N

151 40 13
                                    

Raena sudah sampai di rooftop, salah satu rumah sakit yang ia datangi sekarang.

Ia mendekat ke pinggir rooftop, ia menyeringai, mulai naik ke atas pembatas rooftop.

Seharusnya dari dulu Lo lakuin

Nggak boleh gitu

Demi kebaikan orang-orang yang ada di sekitar Lo hahhaha

Percaya sama Tuhan kan? nggak boleh gitu

Turun

Loncat

Loncat

Yaudah

Namun iblis lebih mendominasi di dalam pikirannya, seakan buta, tak memiliki Tuhan, dan putus asa, tapi tidak tau apa yang di putus asa-kan nya.

Dari tadi Raena belum melunturkan senyum aneh nya itu.

Seperti nya seru juga kalau loncat ke bawah

Suara mobil Andra menghilang ketika mobil nya sudah sampai di parkiran 'Hospital Celli'.

Sedangkan Loren sudah keluar dari tadi.

"OH MY GOD!" pekik Loren panik.

"Itu Raena pak!" ujar Loren menunjuk ke atas, terlihat disana Raena terdiam menutup matanya, sembari merentangkan kedua tangannya.

Andra mendongak, jantung nya berpacu, berdetak dua kali lipat.

Keduanya berlari masuk kedalam mencari lift yang bisa membawa mereka ke atas sana, setelah masuk kedalam, untungnya saja hanya mereka berdua yang ada di dalam lift itu.

Dengan cepat Andra memencet tombol dengan angka 7, tak perlu memakan waktu yang lama,mereka sudaha sampai di lantai 7, pintu lift terbuka sayang nya lift hanya sampai di lantai 7 tidak sampai kelantai 8, mereka berlari menaiki tangga menuju lantai 8 lanjut ke rooftop.

Pintu menuju rooftop sudah terlihat Dimata mereka berdua, saat ingin dibuka, pintu tak bisa di dorong seperti ada yang mengganjal di balik sana.

"Awas biar bapak yang dobrak!" suruh Andra mengambil langkah kebelakang.

Brak..

Pintu terbuka, ternyata Raena menahannya hanya menggunakan satu buah meja besar.

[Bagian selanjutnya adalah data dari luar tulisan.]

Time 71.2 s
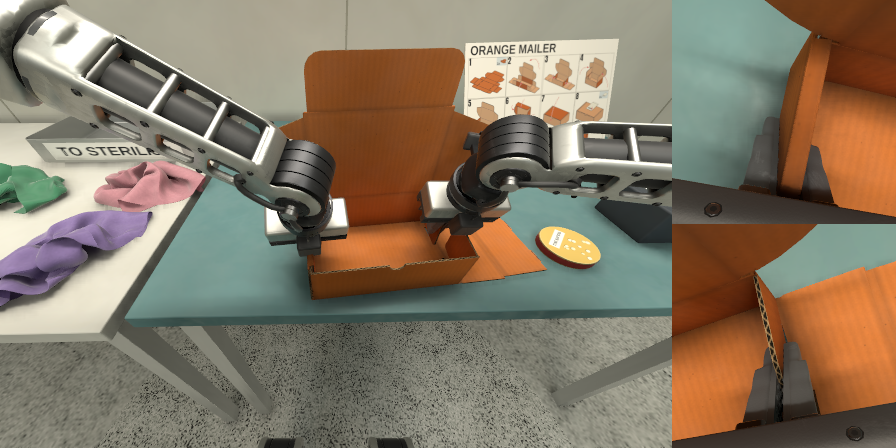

Melompat, ya Andra langsung melompati meja besar itu, berlari ke arah Raena yang sudah memajukan salah satu kaki nya.

Sreet..
Duk..

Berhasil, Andra berhasil menarik tangan Raena.

Raena terjatuh di badan Andra..

Tak berapa lama.

Buru-buru Raena berdiri lalu membungkuk meminta maaf.

"M-maaf Pak maaf," lagi-lagi hanya kata-kata itu yang keluar dari mulut Raena.

Andra berdiri, mengacak rambut nya kasar.

"Lo Apa-apa an sih?! Lo mau lompat?!putus asa? mau bunuh diri?! emang seberat apa sih masalah Lo? nggak punya Tuhan?!" Bentak Andra tak lagi menggunakan bahasa formal.

Raena terpaku, ia baru sadar, air mata mulai mengalir di pipinya.

"Maaf Pak, i-iya saya tau saya salah, bodoh, iman nya lemah, iya saya salah, saya salah" ujar Raena terisak kuat, setelah ini ia akan kembali menjadi bahan bully-an dirinya sendiri.

Andra memejamkan matanya menahan amarah, lagi-lagi ia kelepasan, serius ia tak bermaksud membentak Raena.

Dalam keadaan seharusnya ia tak membentak Raena lagi, seharusnya ia memperingati secara hati-hati dan perlahan, karena cenderung orang yang mental nya sedang terganggu lebih sensitif dari biasanya.

Andra menatap Loren yang hanya mematung,dengan mata yang sudah berkaca-kaca tak tega melihat keadaan temannya itu.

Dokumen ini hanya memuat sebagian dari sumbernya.